Thao and the Get Down Stay Down Bestow Musical Rapture to Phoenix’s Crescent Ballroom (SHOW REVIEW)

Touring behind their fourth studio album, A Man Alive, released on March 4th of this year and produced by Merrill Garbus (aka tUnE-yArDs), Thao and the Get Down Stay Down take on the arduous task of performing this rhythmic and robust record with the same power and intensity the listener gets from the recording.  Describing the album as more vulnerable and straightforward than previous records, Thao and the Get Down Stay Down have achieved a new level of candid self-expression with A Man Alive, but can it translate into a great live experience?

Thao Nguyen and crew enter the stage around 9:50 to tracks of a hip-hop beat playing.  With a quick “Hello Phoenix!” they launch into the first song.  Throughout the evening, Thao emphasizes the lyrics with emphatic pointing as she sings, thereby drilling her point into the audience.

In contrast with the music performance, the in-between banter is natural and even soothing. Thao relates a funny story from the previous night of a guy starting a mosh pit, causing her to pause mid-song to bounce him. “No one would ever mosh to us!”  As the song begins, the guitar player even adds when the out-of-place moshing took place, causing Thao to laugh again.  As diverse as the setlist is, none of the songs ever warrant moshing.
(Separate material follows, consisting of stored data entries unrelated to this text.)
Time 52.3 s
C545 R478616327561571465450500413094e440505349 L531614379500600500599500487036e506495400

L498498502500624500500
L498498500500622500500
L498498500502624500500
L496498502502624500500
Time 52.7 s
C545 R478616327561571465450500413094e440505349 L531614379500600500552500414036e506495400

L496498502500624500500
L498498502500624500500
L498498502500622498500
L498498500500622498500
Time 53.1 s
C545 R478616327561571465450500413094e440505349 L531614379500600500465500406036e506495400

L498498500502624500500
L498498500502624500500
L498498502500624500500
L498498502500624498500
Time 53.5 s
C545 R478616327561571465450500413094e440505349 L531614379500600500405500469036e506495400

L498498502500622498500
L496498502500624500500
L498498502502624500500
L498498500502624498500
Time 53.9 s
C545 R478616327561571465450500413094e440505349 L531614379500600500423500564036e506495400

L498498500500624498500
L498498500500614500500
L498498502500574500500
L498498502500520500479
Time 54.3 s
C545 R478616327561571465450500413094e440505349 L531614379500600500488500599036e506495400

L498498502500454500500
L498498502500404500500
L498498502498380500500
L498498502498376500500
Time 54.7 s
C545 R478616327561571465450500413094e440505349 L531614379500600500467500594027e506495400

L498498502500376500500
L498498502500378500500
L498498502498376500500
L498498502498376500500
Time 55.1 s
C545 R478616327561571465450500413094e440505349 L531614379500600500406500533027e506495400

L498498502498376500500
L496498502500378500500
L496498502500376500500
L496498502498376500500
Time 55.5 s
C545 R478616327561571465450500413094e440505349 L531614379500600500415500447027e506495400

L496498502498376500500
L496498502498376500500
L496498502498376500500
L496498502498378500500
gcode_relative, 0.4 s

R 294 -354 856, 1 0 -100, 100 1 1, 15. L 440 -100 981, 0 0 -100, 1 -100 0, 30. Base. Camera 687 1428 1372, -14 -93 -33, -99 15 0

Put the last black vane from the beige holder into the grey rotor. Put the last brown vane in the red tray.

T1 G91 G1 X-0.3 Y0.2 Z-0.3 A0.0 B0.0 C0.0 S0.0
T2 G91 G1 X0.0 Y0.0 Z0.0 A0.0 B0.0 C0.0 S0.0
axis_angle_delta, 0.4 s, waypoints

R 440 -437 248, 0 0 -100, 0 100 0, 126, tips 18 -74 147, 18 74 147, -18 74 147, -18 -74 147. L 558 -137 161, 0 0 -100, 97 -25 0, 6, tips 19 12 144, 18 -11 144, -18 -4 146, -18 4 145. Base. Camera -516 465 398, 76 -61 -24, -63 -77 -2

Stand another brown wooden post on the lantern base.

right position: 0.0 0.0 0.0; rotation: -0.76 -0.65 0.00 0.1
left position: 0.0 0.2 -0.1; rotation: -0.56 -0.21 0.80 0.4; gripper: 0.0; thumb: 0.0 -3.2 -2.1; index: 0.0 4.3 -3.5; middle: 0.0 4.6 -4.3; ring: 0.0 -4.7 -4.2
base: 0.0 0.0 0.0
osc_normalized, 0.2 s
Thao does all the solos on whatever stringed instrument happens to be laying around.  Throughout the course of the evening, she donned a few guitars, a banjo and a mandolin.  The broad range of styles present in the singe show, some revival-style songs, some afrobeat-style funky grooves, and even a Missy Elliott cover, would normally cause a disjointed experience, but the sheer earnestness of the music keeps the show coherent.  The show could be viewed as a public exorcism of her own demons, as if she’s speaking to someone she wants to love, but she has a long list of grievances to air beforehand.  She’s been burned, and as a result, she’s alternately vulnerable and ferocious as she meticulously incriminates the one who jilted her.

Upon listening to the albums, especially the latest one, it’s easy to believe that s much studio magic went into this, which no live show could meaningfully reproduce.  Fortunately, this is not the case at all. Thanks to a multi-instrumental abilities of the Get Down Stay Down, a bass player that often plays the Korg for bassline duties, and a keyboardist who’s adept at background vocal duties (incidentally, she shouted a well-timed “Feel the Bern!” during their rendition of Missy Elliott’s “Get Ur Freak On”), Thao and the Get Down Stay Down more than meet the challenge of reproducing the quirks and intricacies of the album with both precision and force.  Nguyen alone produces an astonishing amount of sound, while alternating between states of sharp self-containment and musical rapture.